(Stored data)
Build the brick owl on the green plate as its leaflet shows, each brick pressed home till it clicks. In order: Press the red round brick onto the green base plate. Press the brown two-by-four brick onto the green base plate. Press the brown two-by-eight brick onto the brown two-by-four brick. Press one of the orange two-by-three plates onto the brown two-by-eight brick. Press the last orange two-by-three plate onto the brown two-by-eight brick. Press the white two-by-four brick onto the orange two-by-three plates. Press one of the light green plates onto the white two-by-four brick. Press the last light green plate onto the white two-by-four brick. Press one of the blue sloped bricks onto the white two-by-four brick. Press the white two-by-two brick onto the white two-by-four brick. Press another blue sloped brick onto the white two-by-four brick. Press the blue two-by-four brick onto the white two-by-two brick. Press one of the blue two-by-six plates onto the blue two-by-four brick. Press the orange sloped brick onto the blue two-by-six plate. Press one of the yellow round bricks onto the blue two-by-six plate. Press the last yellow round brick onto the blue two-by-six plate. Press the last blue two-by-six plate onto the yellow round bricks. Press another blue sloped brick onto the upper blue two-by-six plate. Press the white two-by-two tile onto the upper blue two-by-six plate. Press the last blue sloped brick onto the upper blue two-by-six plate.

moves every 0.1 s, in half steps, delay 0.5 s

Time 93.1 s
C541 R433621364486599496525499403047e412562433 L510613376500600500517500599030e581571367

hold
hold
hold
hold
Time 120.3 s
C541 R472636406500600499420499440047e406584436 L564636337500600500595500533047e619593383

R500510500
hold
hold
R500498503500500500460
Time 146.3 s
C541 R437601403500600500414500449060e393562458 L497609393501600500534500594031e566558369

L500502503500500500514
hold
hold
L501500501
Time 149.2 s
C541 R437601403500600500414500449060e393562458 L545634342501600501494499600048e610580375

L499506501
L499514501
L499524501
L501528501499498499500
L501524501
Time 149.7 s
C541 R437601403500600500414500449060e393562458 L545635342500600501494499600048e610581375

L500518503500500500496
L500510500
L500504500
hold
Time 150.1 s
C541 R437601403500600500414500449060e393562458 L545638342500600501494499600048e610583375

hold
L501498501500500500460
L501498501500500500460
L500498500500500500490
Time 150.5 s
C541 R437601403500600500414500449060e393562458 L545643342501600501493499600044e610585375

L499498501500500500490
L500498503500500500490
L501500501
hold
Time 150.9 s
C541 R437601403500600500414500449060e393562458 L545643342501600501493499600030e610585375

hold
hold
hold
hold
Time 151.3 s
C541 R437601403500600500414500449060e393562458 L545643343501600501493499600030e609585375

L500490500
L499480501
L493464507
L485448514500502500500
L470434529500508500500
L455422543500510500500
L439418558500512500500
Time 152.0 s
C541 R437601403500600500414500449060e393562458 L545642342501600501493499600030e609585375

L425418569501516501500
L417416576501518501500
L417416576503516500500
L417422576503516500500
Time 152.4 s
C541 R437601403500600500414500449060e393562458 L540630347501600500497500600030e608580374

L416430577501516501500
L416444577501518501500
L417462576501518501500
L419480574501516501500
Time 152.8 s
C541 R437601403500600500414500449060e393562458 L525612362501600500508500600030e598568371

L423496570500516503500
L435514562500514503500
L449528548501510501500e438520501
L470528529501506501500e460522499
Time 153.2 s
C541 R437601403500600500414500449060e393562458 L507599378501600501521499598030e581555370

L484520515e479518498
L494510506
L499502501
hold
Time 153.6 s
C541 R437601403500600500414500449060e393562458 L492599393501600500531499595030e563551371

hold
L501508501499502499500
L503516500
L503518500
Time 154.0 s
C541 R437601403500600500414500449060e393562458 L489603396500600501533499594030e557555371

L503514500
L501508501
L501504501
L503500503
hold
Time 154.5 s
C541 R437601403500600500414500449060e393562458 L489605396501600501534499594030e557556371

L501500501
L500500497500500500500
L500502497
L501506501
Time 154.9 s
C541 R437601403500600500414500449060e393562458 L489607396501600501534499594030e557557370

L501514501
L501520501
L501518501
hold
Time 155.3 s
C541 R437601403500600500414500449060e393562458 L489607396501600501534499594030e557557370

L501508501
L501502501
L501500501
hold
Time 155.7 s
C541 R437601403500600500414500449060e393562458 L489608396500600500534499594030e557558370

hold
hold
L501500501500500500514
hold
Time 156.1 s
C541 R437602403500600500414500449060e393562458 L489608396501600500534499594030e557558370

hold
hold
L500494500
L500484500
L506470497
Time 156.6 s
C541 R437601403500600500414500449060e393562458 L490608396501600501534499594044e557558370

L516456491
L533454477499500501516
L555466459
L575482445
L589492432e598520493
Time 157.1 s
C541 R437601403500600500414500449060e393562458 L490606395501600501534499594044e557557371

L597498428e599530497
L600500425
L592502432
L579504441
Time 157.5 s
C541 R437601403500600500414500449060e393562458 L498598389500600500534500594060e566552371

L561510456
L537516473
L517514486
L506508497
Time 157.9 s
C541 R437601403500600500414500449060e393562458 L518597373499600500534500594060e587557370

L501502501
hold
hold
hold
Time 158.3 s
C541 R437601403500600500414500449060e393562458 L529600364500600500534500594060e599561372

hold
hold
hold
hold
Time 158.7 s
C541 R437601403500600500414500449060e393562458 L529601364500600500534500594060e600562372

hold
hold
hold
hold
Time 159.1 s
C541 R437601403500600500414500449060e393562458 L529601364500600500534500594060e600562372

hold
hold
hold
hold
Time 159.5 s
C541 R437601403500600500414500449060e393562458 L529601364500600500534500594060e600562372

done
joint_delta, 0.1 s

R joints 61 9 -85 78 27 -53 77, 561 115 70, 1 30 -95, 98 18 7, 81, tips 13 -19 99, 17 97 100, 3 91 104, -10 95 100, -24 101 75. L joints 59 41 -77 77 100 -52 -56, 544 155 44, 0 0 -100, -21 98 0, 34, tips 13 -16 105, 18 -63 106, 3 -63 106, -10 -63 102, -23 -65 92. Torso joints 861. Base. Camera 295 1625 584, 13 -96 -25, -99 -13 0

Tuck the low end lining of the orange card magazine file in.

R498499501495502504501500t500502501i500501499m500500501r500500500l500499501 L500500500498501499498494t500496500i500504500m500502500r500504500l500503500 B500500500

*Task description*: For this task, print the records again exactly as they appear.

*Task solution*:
Build the brick owl on the green plate as its leaflet shows, each brick pressed home till it clicks. In order: Press the red round brick onto the green base plate. Press the brown two-by-four brick onto the green base plate. Press the brown two-by-eight brick onto the brown two-by-four brick. Press one of the orange two-by-three plates onto the brown two-by-eight brick. Press the last orange two-by-three plate onto the brown two-by-eight brick. Press the white two-by-four brick onto the orange two-by-three plates. Press one of the light green plates onto the white two-by-four brick. Press the last light green plate onto the white two-by-four brick. Press one of the blue sloped bricks onto the white two-by-four brick. Press the white two-by-two brick onto the white two-by-four brick. Press another blue sloped brick onto the white two-by-four brick. Press the blue two-by-four brick onto the white two-by-two brick. Press one of the blue two-by-six plates onto the blue two-by-four brick. Press the orange sloped brick onto the blue two-by-six plate. Press one of the yellow round bricks onto the blue two-by-six plate. Press the last yellow round brick onto the blue two-by-six plate. Press the last blue two-by-six plate onto the yellow round bricks. Press another blue sloped brick onto the upper blue two-by-six plate. Press the white two-by-two tile onto the upper blue two-by-six plate. Press the last blue sloped brick onto the upper blue two-by-six plate.

moves every 0.1 s, in half steps, delay 0.5 s

Time 93.1 s
C541 R433621364486599496525499403047e412562433 L510613376500600500517500599030e581571367

hold
hold
hold
hold
Time 120.3 s
C541 R472636406500600499420499440047e406584436 L564636337500600500595500533047e619593383

R500510500
hold
hold
R500498503500500500460
Time 146.3 s
C541 R437601403500600500414500449060e393562458 L497609393501600500534500594031e566558369

L500502503500500500514
hold
hold
L501500501
Time 149.2 s
C541 R437601403500600500414500449060e393562458 L545634342501600501494499600048e610580375

L499506501
L499514501
L499524501
L501528501499498499500
L501524501
Time 149.7 s
C541 R437601403500600500414500449060e393562458 L545635342500600501494499600048e610581375

L500518503500500500496
L500510500
L500504500
hold
Time 150.1 s
C541 R437601403500600500414500449060e393562458 L545638342500600501494499600048e610583375

hold
L501498501500500500460
L501498501500500500460
L500498500500500500490
Time 150.5 s
C541 R437601403500600500414500449060e393562458 L545643342501600501493499600044e610585375

L499498501500500500490
L500498503500500500490
L501500501
hold
Time 150.9 s
C541 R437601403500600500414500449060e393562458 L545643342501600501493499600030e610585375

hold
hold
hold
hold
Time 151.3 s
C541 R437601403500600500414500449060e393562458 L545643343501600501493499600030e609585375

L500490500
L499480501
L493464507
L485448514500502500500
L470434529500508500500
L455422543500510500500
L439418558500512500500
Time 152.0 s
C541 R437601403500600500414500449060e393562458 L545642342501600501493499600030e609585375

L425418569501516501500
L417416576501518501500
L417416576503516500500
L417422576503516500500
Time 152.4 s
C541 R437601403500600500414500449060e393562458 L540630347501600500497500600030e608580374

L416430577501516501500
L416444577501518501500
L417462576501518501500
L419480574501516501500
Time 152.8 s
C541 R437601403500600500414500449060e393562458 L525612362501600500508500600030e598568371

L423496570500516503500
L435514562500514503500
L449528548501510501500e438520501
L470528529501506501500e460522499
Time 153.2 s
C541 R437601403500600500414500449060e393562458 L507599378501600501521499598030e581555370

L484520515e479518498
L494510506
L499502501
hold
Time 153.6 s
C541 R437601403500600500414500449060e393562458 L492599393501600500531499595030e563551371

hold
L501508501499502499500
L503516500
L503518500
Time 154.0 s
C541 R437601403500600500414500449060e393562458 L489603396500600501533499594030e557555371

L503514500
L501508501
L501504501
L503500503
hold
Time 154.5 s
C541 R437601403500600500414500449060e393562458 L489605396501600501534499594030e557556371

L501500501
L500500497500500500500
L500502497
L501506501
Time 154.9 s
C541 R437601403500600500414500449060e393562458 L489607396501600501534499594030e557557370

L501514501
L501520501
L501518501
hold
Time 155.3 s
C541 R437601403500600500414500449060e393562458 L489607396501600501534499594030e557557370

L501508501
L501502501
L501500501
hold
Time 155.7 s
C541 R437601403500600500414500449060e393562458 L489608396500600500534499594030e557558370

hold
hold
L501500501500500500514
hold
Time 156.1 s
C541 R437602403500600500414500449060e393562458 L489608396501600500534499594030e557558370

hold
hold
L500494500
L500484500
L506470497
Time 156.6 s
C541 R437601403500600500414500449060e393562458 L490608396501600501534499594044e557558370

L516456491
L533454477499500501516
L555466459
L575482445
L589492432e598520493
Time 157.1 s
C541 R437601403500600500414500449060e393562458 L490606395501600501534499594044e557557371

L597498428e599530497
L600500425
L592502432
L579504441
Time 157.5 s
C541 R437601403500600500414500449060e393562458 L498598389500600500534500594060e566552371

L561510456
L537516473
L517514486
L506508497
Time 157.9 s
C541 R437601403500600500414500449060e393562458 L518597373499600500534500594060e587557370

L501502501
hold
hold
hold
Time 158.3 s
C541 R437601403500600500414500449060e393562458 L529600364500600500534500594060e599561372

hold
hold
hold
hold
Time 158.7 s
C541 R437601403500600500414500449060e393562458 L529601364500600500534500594060e600562372

hold
hold
hold
hold
Time 159.1 s
C541 R437601403500600500414500449060e393562458 L529601364500600500534500594060e600562372

hold
hold
hold
hold
Time 159.5 s
C541 R437601403500600500414500449060e393562458 L529601364500600500534500594060e600562372

done
joint_delta, 0.1 s

R joints 61 9 -85 78 27 -53 77, 561 115 70, 1 30 -95, 98 18 7, 81, tips 13 -19 99, 17 97 100, 3 91 104, -10 95 100, -24 101 75. L joints 59 41 -77 77 100 -52 -56, 544 155 44, 0 0 -100, -21 98 0, 34, tips 13 -16 105, 18 -63 106, 3 -63 106, -10 -63 102, -23 -65 92. Torso joints 861. Base. Camera 295 1625 584, 13 -96 -25, -99 -13 0

Tuck the low end lining of the orange card magazine file in.

R498499501495502504501500t500502501i500501499m500500501r500500500l500499501 L500500500498501499498494t500496500i500504500m500502500r500504500l500503500 B500500500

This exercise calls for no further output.